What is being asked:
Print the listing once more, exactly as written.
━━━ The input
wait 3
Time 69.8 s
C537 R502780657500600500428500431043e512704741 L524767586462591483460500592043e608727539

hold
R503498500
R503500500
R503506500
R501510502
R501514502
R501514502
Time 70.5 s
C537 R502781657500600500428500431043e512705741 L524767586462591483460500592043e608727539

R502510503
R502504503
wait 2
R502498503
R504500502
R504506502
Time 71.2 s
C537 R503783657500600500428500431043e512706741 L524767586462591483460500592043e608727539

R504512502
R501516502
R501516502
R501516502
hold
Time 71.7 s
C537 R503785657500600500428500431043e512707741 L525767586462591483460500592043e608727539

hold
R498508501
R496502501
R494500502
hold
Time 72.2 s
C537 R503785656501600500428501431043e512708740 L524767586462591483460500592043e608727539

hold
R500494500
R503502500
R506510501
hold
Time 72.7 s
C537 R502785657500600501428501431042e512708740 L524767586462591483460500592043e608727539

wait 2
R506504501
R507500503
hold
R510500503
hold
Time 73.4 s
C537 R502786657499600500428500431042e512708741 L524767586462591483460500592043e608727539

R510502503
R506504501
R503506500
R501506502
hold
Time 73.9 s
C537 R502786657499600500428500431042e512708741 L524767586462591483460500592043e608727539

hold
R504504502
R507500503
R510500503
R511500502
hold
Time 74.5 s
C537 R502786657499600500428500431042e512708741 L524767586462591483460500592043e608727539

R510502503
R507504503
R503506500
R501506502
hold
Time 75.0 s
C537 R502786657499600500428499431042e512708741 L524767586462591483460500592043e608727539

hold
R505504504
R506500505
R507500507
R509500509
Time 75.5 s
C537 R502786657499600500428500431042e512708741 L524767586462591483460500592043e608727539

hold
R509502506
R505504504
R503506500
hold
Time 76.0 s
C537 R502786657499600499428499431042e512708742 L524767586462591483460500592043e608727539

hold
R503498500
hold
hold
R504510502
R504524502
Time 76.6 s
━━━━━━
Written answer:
wait 3
Time 69.8 s
C537 R502780657500600500428500431043e512704741 L524767586462591483460500592043e608727539

hold
R503498500
R503500500
R503506500
R501510502
R501514502
R501514502
Time 70.5 s
C537 R502781657500600500428500431043e512705741 L524767586462591483460500592043e608727539

R502510503
R502504503
wait 2
R502498503
R504500502
R504506502
Time 71.2 s
C537 R503783657500600500428500431043e512706741 L524767586462591483460500592043e608727539

R504512502
R501516502
R501516502
R501516502
hold
Time 71.7 s
C537 R503785657500600500428500431043e512707741 L525767586462591483460500592043e608727539

hold
R498508501
R496502501
R494500502
hold
Time 72.2 s
C537 R503785656501600500428501431043e512708740 L524767586462591483460500592043e608727539

hold
R500494500
R503502500
R506510501
hold
Time 72.7 s
C537 R502785657500600501428501431042e512708740 L524767586462591483460500592043e608727539

wait 2
R506504501
R507500503
hold
R510500503
hold
Time 73.4 s
C537 R502786657499600500428500431042e512708741 L524767586462591483460500592043e608727539

R510502503
R506504501
R503506500
R501506502
hold
Time 73.9 s
C537 R502786657499600500428500431042e512708741 L524767586462591483460500592043e608727539

hold
R504504502
R507500503
R510500503
R511500502
hold
Time 74.5 s
C537 R502786657499600500428500431042e512708741 L524767586462591483460500592043e608727539

R510502503
R507504503
R503506500
R501506502
hold
Time 75.0 s
C537 R502786657499600500428499431042e512708741 L524767586462591483460500592043e608727539

hold
R505504504
R506500505
R507500507
R509500509
Time 75.5 s
C537 R502786657499600500428500431042e512708741 L524767586462591483460500592043e608727539

hold
R509502506
R505504504
R503506500
hold
Time 76.0 s
C537 R502786657499600499428499431042e512708742 L524767586462591483460500592043e608727539

hold
R503498500
hold
hold
R504510502
R504524502
Time 76.6 s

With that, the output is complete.